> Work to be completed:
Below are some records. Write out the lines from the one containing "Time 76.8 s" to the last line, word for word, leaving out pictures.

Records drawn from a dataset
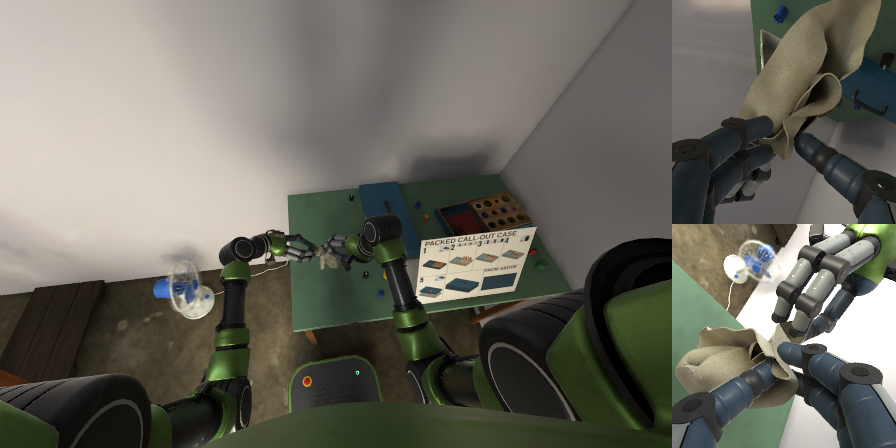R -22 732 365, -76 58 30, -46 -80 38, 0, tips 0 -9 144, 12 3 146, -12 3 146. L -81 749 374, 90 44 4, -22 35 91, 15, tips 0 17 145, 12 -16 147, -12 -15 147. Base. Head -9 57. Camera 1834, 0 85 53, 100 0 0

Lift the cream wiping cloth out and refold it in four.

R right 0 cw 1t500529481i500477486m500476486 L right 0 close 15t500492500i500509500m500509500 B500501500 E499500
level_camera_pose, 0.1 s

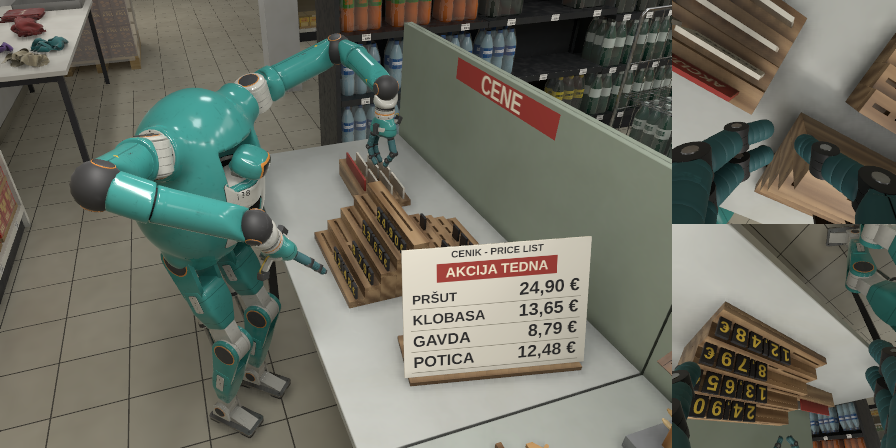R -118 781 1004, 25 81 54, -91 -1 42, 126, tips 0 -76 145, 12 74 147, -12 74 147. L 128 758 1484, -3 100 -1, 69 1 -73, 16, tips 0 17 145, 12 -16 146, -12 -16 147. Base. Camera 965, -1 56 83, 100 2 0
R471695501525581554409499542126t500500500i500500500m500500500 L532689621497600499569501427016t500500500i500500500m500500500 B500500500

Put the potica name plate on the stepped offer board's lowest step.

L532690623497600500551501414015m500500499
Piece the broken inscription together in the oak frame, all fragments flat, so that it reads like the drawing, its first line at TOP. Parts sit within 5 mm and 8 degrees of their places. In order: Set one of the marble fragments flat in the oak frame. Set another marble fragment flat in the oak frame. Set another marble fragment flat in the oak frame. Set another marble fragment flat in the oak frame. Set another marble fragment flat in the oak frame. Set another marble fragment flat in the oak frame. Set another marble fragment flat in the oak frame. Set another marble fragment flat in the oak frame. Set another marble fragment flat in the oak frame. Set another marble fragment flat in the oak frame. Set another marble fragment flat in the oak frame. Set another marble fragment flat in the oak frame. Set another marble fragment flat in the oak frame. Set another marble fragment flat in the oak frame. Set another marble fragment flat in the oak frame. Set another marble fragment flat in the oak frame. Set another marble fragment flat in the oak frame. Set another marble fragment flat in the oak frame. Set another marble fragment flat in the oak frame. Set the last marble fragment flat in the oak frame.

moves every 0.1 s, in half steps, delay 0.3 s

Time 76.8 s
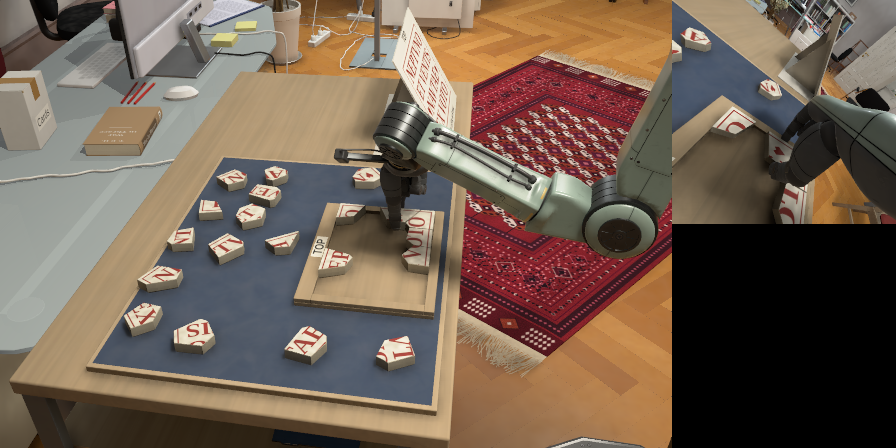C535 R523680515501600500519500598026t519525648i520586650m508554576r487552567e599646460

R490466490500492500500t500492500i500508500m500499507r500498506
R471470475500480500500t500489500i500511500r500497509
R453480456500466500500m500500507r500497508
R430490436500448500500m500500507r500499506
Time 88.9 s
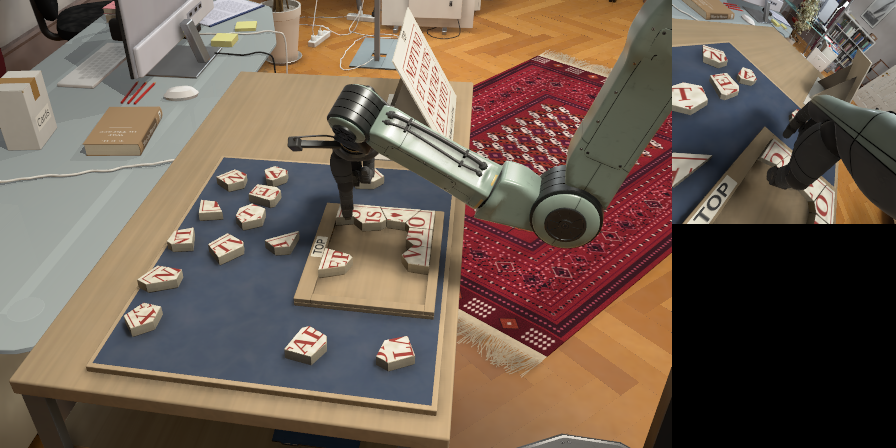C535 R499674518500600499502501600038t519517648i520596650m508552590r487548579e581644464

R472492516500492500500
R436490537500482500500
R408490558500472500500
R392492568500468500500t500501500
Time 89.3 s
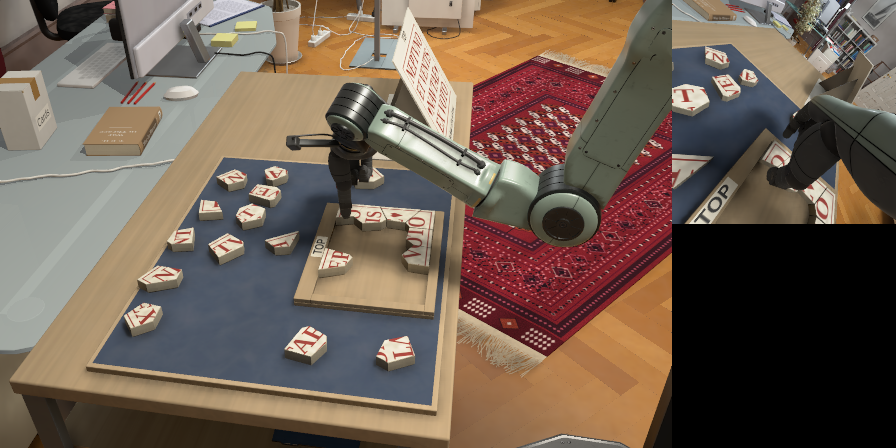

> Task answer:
Time 76.8 s
C535 R523680515501600500519500598026t519525648i520586650m508554576r487552567e599646460

R490466490500492500500t500492500i500508500m500499507r500498506
R471470475500480500500t500489500i500511500r500497509
R453480456500466500500m500500507r500497508
R430490436500448500500m500500507r500499506
Time 88.9 s
C535 R499674518500600499502501600038t519517648i520596650m508552590r487548579e581644464

R472492516500492500500
R436490537500482500500
R408490558500472500500
R392492568500468500500t500501500
Time 89.3 s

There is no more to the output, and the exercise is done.